2. Anomaly Detection:
Also known as outlier analysis, anomaly detection is a step in data mining that identifies various data points, events, and observations that deviate from a dataset's normal behavior and thereby detect outliers of the same. This analytical tool is very helpful for fraudulent claims management. With this, Key Performance Indicators (KPIs) associated with tasks or events are baselined and thresholds are set. When a threshold for a particular measure is exceeded, then the event is reported. This in turn helps in predicting unknown patterns or fraud. It is a simplistic claim fraud management solution, as it is easy to implement and easy to evaluate individual performance to identify problems.
3. Test Mining:
Test Mining is an analytical tool which can be used as an auto claim management software, that can be used to process large volumes of text-based information such as adjuster notes, customer service calls, claimant interview, etc- in short, unstructured text, then process into meaningful data and analyze the newly created data to gain a deeper understanding of the claim. A newly added feature of this tool is the ability to analyze the huge amount of data available within social media like Facebook, YouTube, etc, for discriminating evidence against the claimant. Thus help if effectively mining and analysis of unstructured data in meaningful ways.
4. Social Network Analysis :
A contemporary approach for the claims management system of insurance, which combines the hybrid approach of the analytical method, is Social Network Analysis (SNA). The hybrid approach includes organizational business rules, statistical models, pattern analysis, and network linkage analysis to uncover a large amount of data to show relationships via links. When one looks for fraud in link analysis, one looks for clusters and how these clusters link into other clusters. Public records such as judgments, criminal records, address change frequency, etc. can be integrated into a single model and thus ease the process of analysis.

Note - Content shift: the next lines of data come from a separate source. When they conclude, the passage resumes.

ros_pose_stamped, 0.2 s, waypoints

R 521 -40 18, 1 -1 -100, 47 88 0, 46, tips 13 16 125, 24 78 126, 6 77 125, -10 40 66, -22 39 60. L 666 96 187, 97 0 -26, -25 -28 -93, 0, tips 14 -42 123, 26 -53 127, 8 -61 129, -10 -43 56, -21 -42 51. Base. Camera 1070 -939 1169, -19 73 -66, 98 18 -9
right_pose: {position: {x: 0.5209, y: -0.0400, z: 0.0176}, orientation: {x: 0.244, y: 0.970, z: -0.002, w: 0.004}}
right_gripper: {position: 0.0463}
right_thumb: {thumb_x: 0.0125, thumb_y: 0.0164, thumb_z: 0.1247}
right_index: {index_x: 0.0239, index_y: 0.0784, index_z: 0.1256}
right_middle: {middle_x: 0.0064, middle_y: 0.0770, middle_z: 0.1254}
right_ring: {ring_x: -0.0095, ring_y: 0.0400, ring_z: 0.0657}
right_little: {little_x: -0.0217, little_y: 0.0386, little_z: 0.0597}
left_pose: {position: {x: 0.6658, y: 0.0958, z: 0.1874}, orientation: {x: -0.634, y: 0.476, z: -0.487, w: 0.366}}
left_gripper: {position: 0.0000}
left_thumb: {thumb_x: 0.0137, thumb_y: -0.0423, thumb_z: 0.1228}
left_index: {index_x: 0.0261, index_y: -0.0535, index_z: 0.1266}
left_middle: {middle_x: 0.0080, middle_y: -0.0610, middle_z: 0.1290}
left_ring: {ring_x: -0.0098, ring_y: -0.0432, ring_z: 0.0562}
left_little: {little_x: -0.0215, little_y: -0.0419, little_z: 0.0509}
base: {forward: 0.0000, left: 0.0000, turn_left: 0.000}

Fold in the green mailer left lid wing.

5. Predictive Analytics for Big Data:
Predictive Analytics include the use of text analytics and sentiment analysis to look at big data for fraud detection. Claim reports span across multiple pages, leaving little room for text analytics to detect scam easily. Big data analysis helps in mining through various unstructured texts and helps proactively detect frauds and other foul practices. An important point to note here is that people who usually commit frauds alter their stories over time. This fraud detection system can spot such discrepancies, using text analytics and sentimental analysis.
It has been pertinent for various insurance companies and businesses to exploit the existing technologies at their disposal and use various claim management tools to effectively manage, detect, and report frauds. It is time, they invested in technologies to prevent claims fraud, before it reaches epidemic proportions.